2nd Envoy Extraordinary and Minister Plenipotentiary of Colombia to Venezuela
- In office 1846–1846
- President: Tomás Cipriano de Mosquera y Arboleda
- Preceded by: Lino de Pombo O'Donell
- Succeeded by: Antonio María Pradilla Rueda

Personal details
- Born: Manuel Esteban Ancízar Basterra 25 December 1812 Bogotá, Cundinamarca
- Died: March 21, 1882 (aged 69) Bogotá, Cundinamarca, United States of Colombia
- Resting place: Central Cemetery of Bogotá
- Party: Liberal
- Spouse(s): Agripina Samper Agudelo (1857—1882)
- Children: Roberto Ancízar Samper Pablo Ancízar Samper Inés Ancízar Samper Jorge Ancízar Samper Manuel Ancízar Samper
- Relatives: José María Samper Agudelo (brother-in-law) Miguel Samper Agudelo (brother-in-law)
- Education: University of Havana
- Profession: Lawyer

= Manuel Ancízar =

Colombian lawyer, writer, and journalist (1812–1882)

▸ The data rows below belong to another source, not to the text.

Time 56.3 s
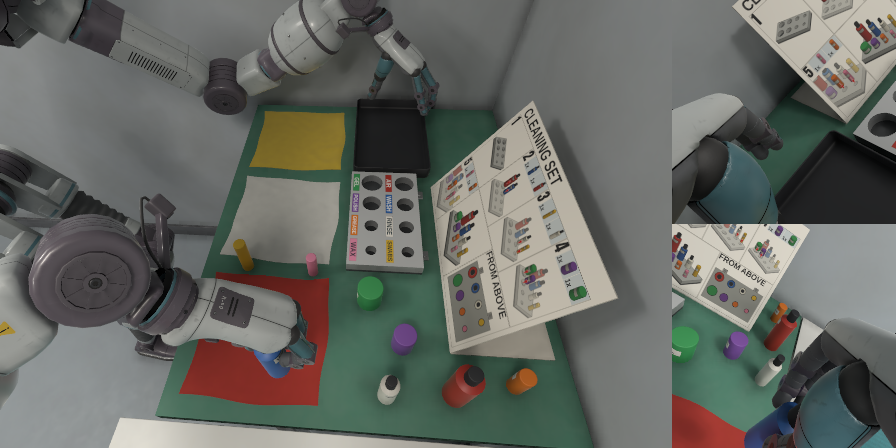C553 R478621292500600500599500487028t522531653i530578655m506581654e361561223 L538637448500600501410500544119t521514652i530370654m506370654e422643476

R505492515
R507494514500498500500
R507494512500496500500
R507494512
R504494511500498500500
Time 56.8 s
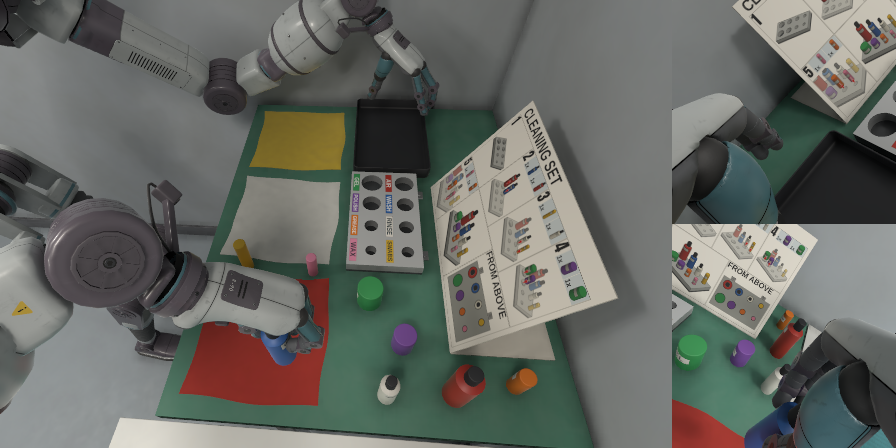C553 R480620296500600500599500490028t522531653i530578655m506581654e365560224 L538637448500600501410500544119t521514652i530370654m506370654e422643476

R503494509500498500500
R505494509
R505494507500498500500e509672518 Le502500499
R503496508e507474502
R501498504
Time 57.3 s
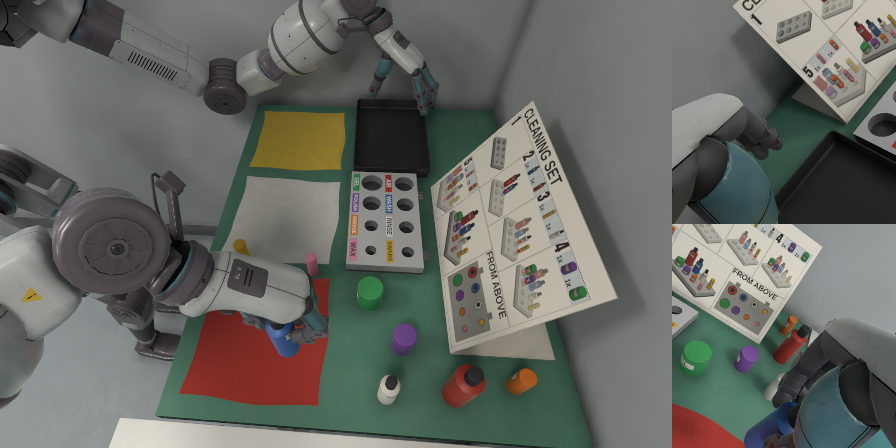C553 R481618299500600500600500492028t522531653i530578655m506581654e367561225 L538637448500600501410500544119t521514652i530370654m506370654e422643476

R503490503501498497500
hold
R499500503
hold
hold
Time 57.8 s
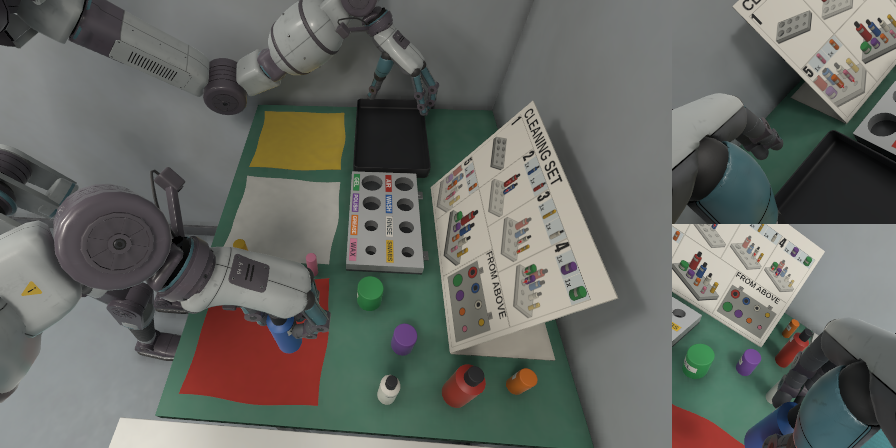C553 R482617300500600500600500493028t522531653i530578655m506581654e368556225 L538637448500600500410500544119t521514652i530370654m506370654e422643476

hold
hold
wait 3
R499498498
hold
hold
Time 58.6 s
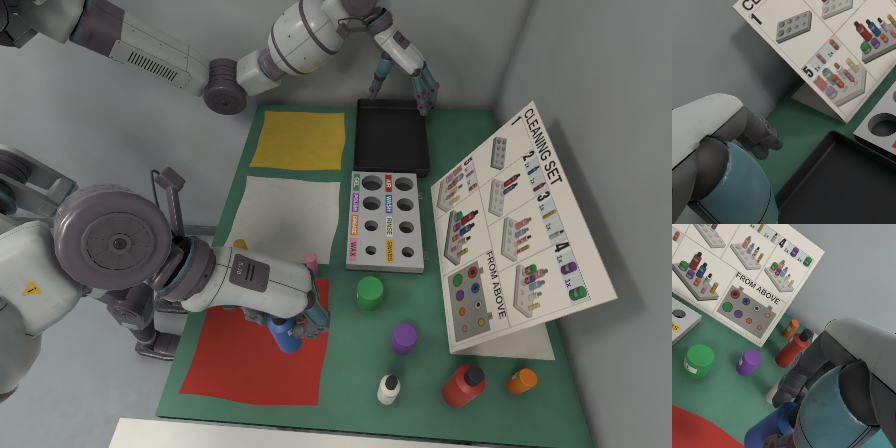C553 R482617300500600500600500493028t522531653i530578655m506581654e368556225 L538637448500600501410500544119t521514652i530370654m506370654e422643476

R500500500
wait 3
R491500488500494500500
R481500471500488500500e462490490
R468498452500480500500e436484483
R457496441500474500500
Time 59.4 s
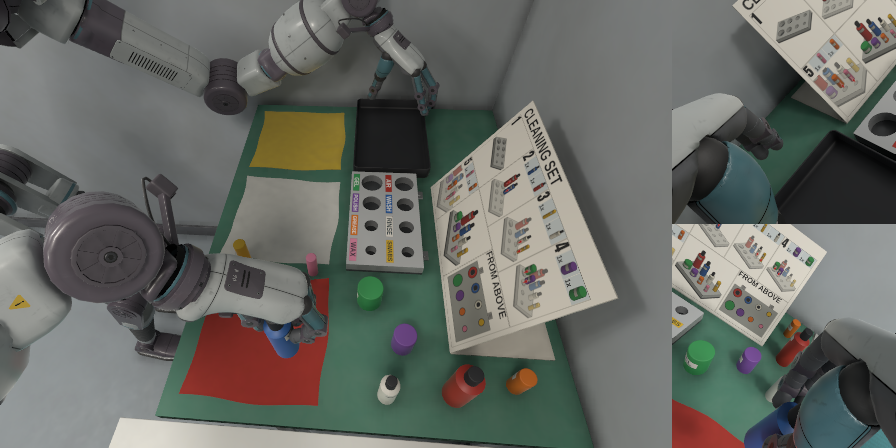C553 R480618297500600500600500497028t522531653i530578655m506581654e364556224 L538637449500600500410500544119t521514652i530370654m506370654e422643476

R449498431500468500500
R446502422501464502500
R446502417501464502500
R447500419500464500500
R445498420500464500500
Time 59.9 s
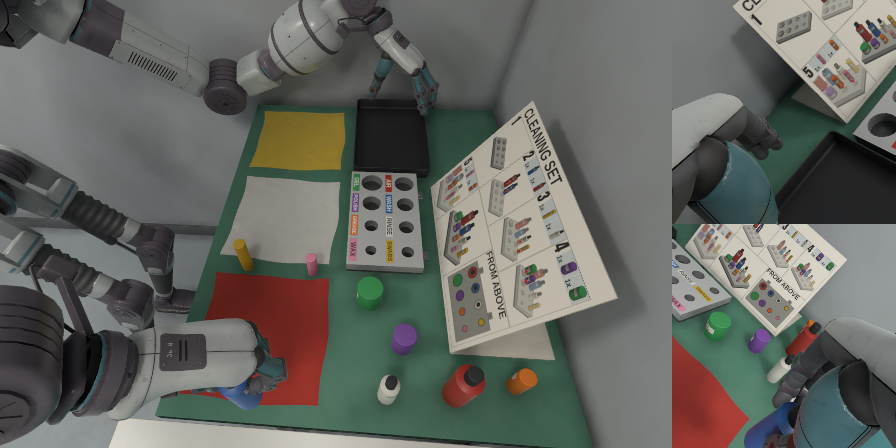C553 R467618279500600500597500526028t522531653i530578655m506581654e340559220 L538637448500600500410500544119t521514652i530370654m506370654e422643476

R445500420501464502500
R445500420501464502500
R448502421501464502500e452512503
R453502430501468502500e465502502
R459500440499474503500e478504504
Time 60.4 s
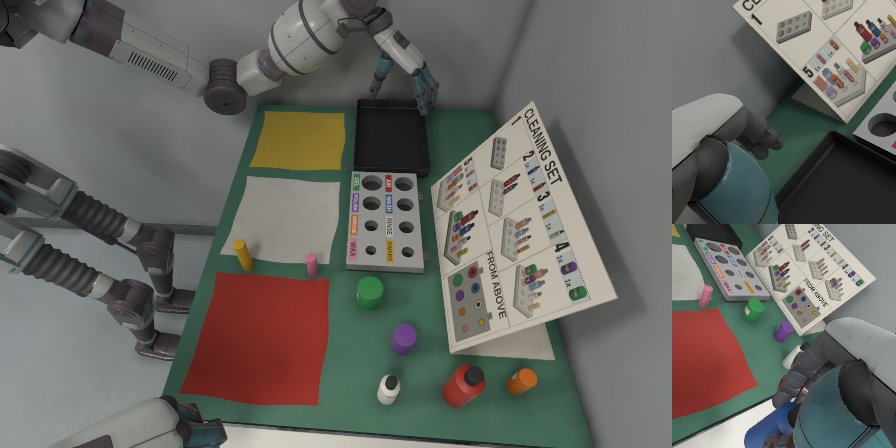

Manuel Esteban Ancízar Basterra (25 December 1812 – 21 May 1882) was a Colombian lawyer, writer, and journalist. He founded a publishing house and a newspaper before joining the Chorographic Commission in 1850. He also served as the 4th Secretary of Foreign Affairs of the Granadine Confederation, and as the first president of the National University of Colombia.

==Personal life==
Manuel Esteban was born on 25 December 1812 in Fontibon, Bogotá to José Francisco Ancízar y Zabaleta, Spaniard native of Navarre, and Juana Bernarda Basterra y Abaurrea, Spaniard native of Biscay. In 1819 his father, who had served as Corregidor of Zipaquirá under the Viceroy of New Granada, Juan José de Sámano y Uribarri; during the time of the Reconquista, was forced to flee the capital when the Spanish forces fell at the Battle of Boyacá and the victorious forces of General Simón Bolívar entered the capital. The family arrived in Cartagena de Indias, three of Manuel's siblings died in the arduous journey; in 1821 they had to flee again when this Spanish bastion fell to the forces of Admiral José Prudencio Padilla López. The Ancízar Basterra family landed this time in Cuba, a safe Spanish colony, where they remained under much impoverished circumstances as refugees; his mother and his only remaining sibling died few years after. In 1832 he graduated from the University of Saint Jerome in Civil Law, and two years later received his degree in Canon Law. On 4 July 1857 he married Agripina Samper Agudelo, sister of José María and Miguel Samper Agudelo, both writers and prominent politicians in Colombia; together they had five children: Roberto, Pablo, Inés, Jorge, and Manuel.

==Selected works==
- Ancízar, Manuel (1851). "Lecciones de psicología y moral"
- Ancízar, Manuel (1853). "Peregrinación de Alpha por las provincias del norte de la Nueva Granada, en 1850 i 51."